78% of Nigerians don’t trust INEC, says report
Only 23 per cent of Nigerians say they trust the Independent National Electoral Commission “somewhat” or “a lot,” while more than three-fourths (78 per cent) express “just a little” or no trust at all in the election-management body, a joint report by NOI Polls, Afrobarometer, and CDD Ghana has shown.
The report titled, “Nigerians want competitive elections but don’t trust the electoral commission,” and published on Dispatch No. 598 of Afrobarometer, also revealed that trust in INEC had declined by 12 per cent since 2017.
The Afrobarometer team in Nigeria, led by NOIPolls, said it interviewed a “nationally representative, random, stratified probability sample” of 1,600 adult Nigerians between 5 and 31 March 2022.
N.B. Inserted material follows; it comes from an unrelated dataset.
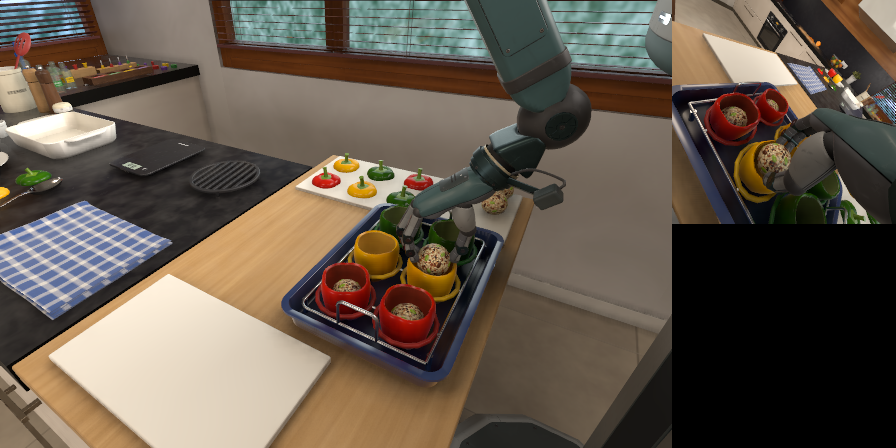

According to the research network, a sample of this size “yields country-level results with a margin of error of +/-2.5 percentage points at a 95 per cent confidence level”.
Previous standard surveys were conducted in Nigeria in 2000, 2003, 2005, 2008, 2013, 2015, 2017, and 2020 by the organisation.
Herald Reporters report that the INEC Chairman, Mahmood Yakubu, has continuously promised Nigerians that their votes will count at the 2023 polls, assuring them that the season of rigging is over.
“In addition to reservations about election quality, one red flag for Nigeria’s upcoming elections is citizens’ weak trust in the Independent National Electoral Commission,” a part of the report read.
The report headlined by NOIPolls’ Head of Social Research, Raphael Mbaegbu, and Afrobarometer’s Coordinator for Anglophone West and North Africa also showed that trust in INEC had been “fairly weak throughout the past two decades” and had “declined by 12 percentage points since 2017”.
“Popular trust in the INEC is a central issue, and distrust is a major concern, especially in the southern states. The upcoming election is an opportunity for the electoral management body to regain the trust of the electorate by proving itself independent, credible, and competent,” the report added.